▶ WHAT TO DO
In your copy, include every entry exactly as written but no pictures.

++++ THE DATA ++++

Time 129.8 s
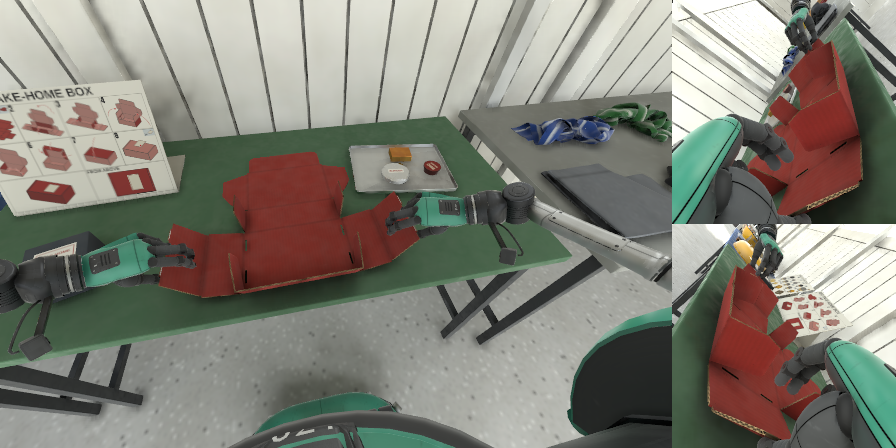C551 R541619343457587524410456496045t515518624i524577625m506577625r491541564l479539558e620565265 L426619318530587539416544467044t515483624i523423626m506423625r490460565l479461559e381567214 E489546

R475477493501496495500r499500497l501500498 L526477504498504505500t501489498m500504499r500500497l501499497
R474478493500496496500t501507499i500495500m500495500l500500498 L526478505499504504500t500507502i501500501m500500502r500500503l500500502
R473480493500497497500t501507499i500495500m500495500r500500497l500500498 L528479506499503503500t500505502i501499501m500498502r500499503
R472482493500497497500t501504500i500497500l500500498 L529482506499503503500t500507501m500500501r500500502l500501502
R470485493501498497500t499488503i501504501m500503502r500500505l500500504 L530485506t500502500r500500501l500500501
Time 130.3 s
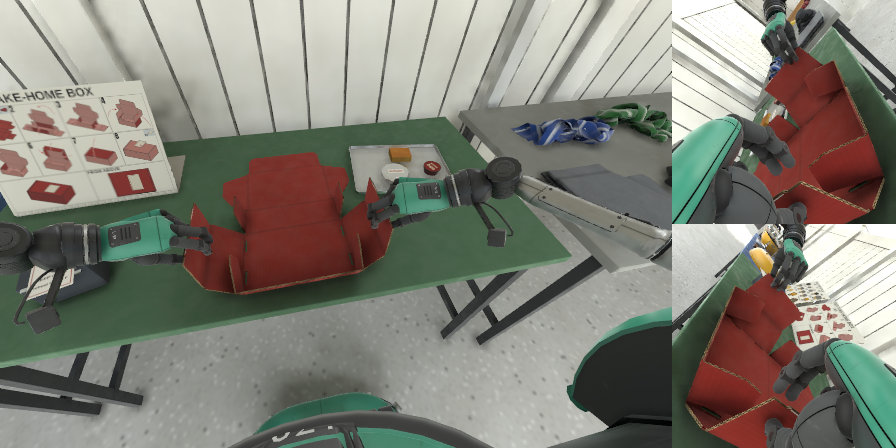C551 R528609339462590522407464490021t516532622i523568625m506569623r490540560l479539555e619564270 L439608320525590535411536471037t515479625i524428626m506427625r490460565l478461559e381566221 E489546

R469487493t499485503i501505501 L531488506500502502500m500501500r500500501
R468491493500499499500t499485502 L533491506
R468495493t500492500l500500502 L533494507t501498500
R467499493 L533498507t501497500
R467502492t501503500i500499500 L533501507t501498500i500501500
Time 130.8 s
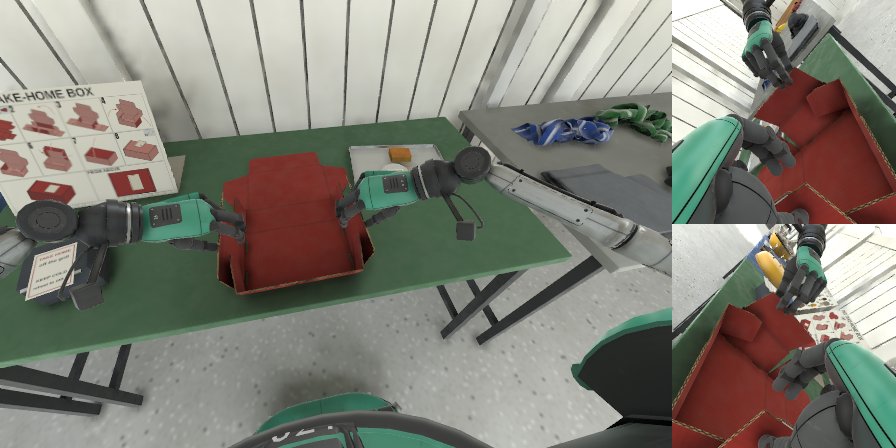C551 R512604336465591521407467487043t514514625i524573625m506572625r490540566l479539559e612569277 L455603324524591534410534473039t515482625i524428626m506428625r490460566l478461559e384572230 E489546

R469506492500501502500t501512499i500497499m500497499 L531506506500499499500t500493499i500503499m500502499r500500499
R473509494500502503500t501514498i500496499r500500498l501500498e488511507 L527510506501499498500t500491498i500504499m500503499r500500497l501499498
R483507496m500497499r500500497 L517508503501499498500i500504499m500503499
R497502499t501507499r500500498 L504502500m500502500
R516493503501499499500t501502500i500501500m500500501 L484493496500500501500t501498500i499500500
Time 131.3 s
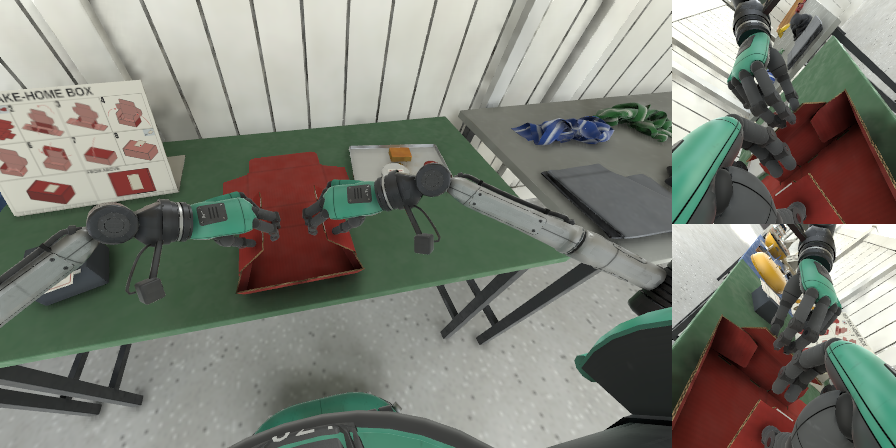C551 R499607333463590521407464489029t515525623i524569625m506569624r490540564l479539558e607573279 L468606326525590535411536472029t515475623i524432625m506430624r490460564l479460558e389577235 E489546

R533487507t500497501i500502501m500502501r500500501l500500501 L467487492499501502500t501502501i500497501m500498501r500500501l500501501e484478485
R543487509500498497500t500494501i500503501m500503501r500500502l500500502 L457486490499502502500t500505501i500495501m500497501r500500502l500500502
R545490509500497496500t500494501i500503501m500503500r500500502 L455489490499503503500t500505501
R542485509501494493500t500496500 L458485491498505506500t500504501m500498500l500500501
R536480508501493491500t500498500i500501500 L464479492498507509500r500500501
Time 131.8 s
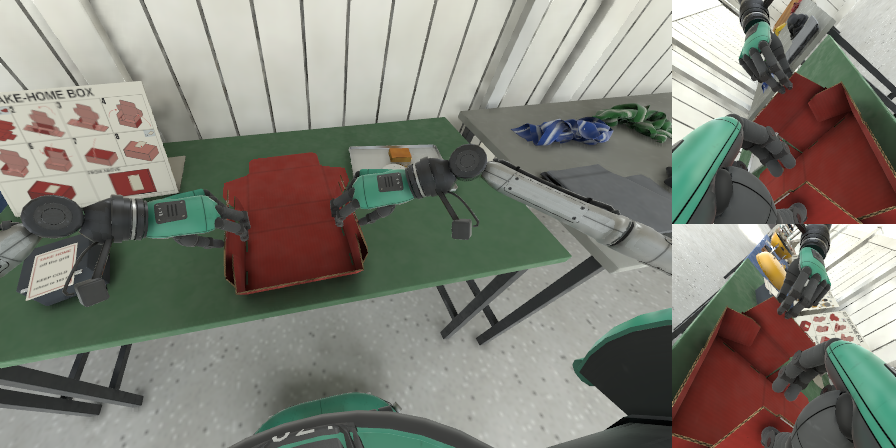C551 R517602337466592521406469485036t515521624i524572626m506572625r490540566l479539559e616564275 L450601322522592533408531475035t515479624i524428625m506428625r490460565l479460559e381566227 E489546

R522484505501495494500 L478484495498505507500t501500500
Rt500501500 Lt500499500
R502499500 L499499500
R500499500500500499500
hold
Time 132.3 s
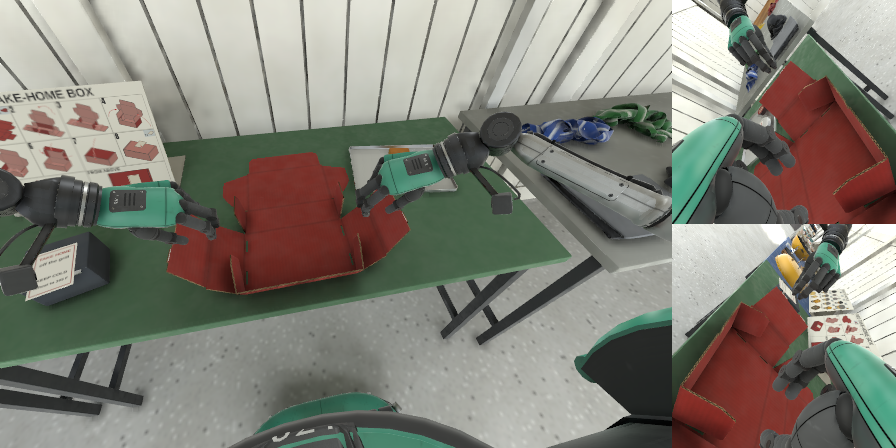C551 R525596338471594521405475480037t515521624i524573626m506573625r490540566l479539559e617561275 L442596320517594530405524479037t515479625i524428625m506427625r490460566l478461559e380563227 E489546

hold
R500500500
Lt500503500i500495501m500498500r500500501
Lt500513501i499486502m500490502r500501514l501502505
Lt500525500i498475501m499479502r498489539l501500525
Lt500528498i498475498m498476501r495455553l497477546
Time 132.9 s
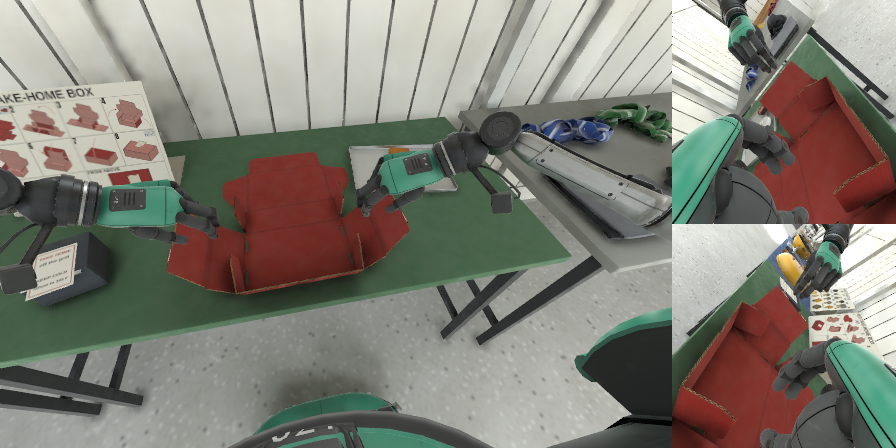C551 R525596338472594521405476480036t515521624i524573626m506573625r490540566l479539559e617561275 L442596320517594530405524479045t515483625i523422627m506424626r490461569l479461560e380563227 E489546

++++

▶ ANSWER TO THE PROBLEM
Time 129.8 s
C551 R541619343457587524410456496045t515518624i524577625m506577625r491541564l479539558e620565265 L426619318530587539416544467044t515483624i523423626m506423625r490460565l479461559e381567214 E489546

R475477493501496495500r499500497l501500498 L526477504498504505500t501489498m500504499r500500497l501499497
R474478493500496496500t501507499i500495500m500495500l500500498 L526478505499504504500t500507502i501500501m500500502r500500503l500500502
R473480493500497497500t501507499i500495500m500495500r500500497l500500498 L528479506499503503500t500505502i501499501m500498502r500499503
R472482493500497497500t501504500i500497500l500500498 L529482506499503503500t500507501m500500501r500500502l500501502
R470485493501498497500t499488503i501504501m500503502r500500505l500500504 L530485506t500502500r500500501l500500501
Time 130.3 s
C551 R528609339462590522407464490021t516532622i523568625m506569623r490540560l479539555e619564270 L439608320525590535411536471037t515479625i524428626m506427625r490460565l478461559e381566221 E489546

R469487493t499485503i501505501 L531488506500502502500m500501500r500500501
R468491493500499499500t499485502 L533491506
R468495493t500492500l500500502 L533494507t501498500
R467499493 L533498507t501497500
R467502492t501503500i500499500 L533501507t501498500i500501500
Time 130.8 s
C551 R512604336465591521407467487043t514514625i524573625m506572625r490540566l479539559e612569277 L455603324524591534410534473039t515482625i524428626m506428625r490460566l478461559e384572230 E489546

R469506492500501502500t501512499i500497499m500497499 L531506506500499499500t500493499i500503499m500502499r500500499
R473509494500502503500t501514498i500496499r500500498l501500498e488511507 L527510506501499498500t500491498i500504499m500503499r500500497l501499498
R483507496m500497499r500500497 L517508503501499498500i500504499m500503499
R497502499t501507499r500500498 L504502500m500502500
R516493503501499499500t501502500i500501500m500500501 L484493496500500501500t501498500i499500500
Time 131.3 s
C551 R499607333463590521407464489029t515525623i524569625m506569624r490540564l479539558e607573279 L468606326525590535411536472029t515475623i524432625m506430624r490460564l479460558e389577235 E489546

R533487507t500497501i500502501m500502501r500500501l500500501 L467487492499501502500t501502501i500497501m500498501r500500501l500501501e484478485
R543487509500498497500t500494501i500503501m500503501r500500502l500500502 L457486490499502502500t500505501i500495501m500497501r500500502l500500502
R545490509500497496500t500494501i500503501m500503500r500500502 L455489490499503503500t500505501
R542485509501494493500t500496500 L458485491498505506500t500504501m500498500l500500501
R536480508501493491500t500498500i500501500 L464479492498507509500r500500501
Time 131.8 s
C551 R517602337466592521406469485036t515521624i524572626m506572625r490540566l479539559e616564275 L450601322522592533408531475035t515479624i524428625m506428625r490460565l479460559e381566227 E489546

R522484505501495494500 L478484495498505507500t501500500
Rt500501500 Lt500499500
R502499500 L499499500
R500499500500500499500
hold
Time 132.3 s
C551 R525596338471594521405475480037t515521624i524573626m506573625r490540566l479539559e617561275 L442596320517594530405524479037t515479625i524428625m506427625r490460566l478461559e380563227 E489546

hold
R500500500
Lt500503500i500495501m500498500r500500501
Lt500513501i499486502m500490502r500501514l501502505
Lt500525500i498475501m499479502r498489539l501500525
Lt500528498i498475498m498476501r495455553l497477546
Time 132.9 s
C551 R525596338472594521405476480036t515521624i524573626m506573625r490540566l479539559e617561275 L442596320517594530405524479045t515483625i523422627m506424626r490461569l479461560e380563227 E489546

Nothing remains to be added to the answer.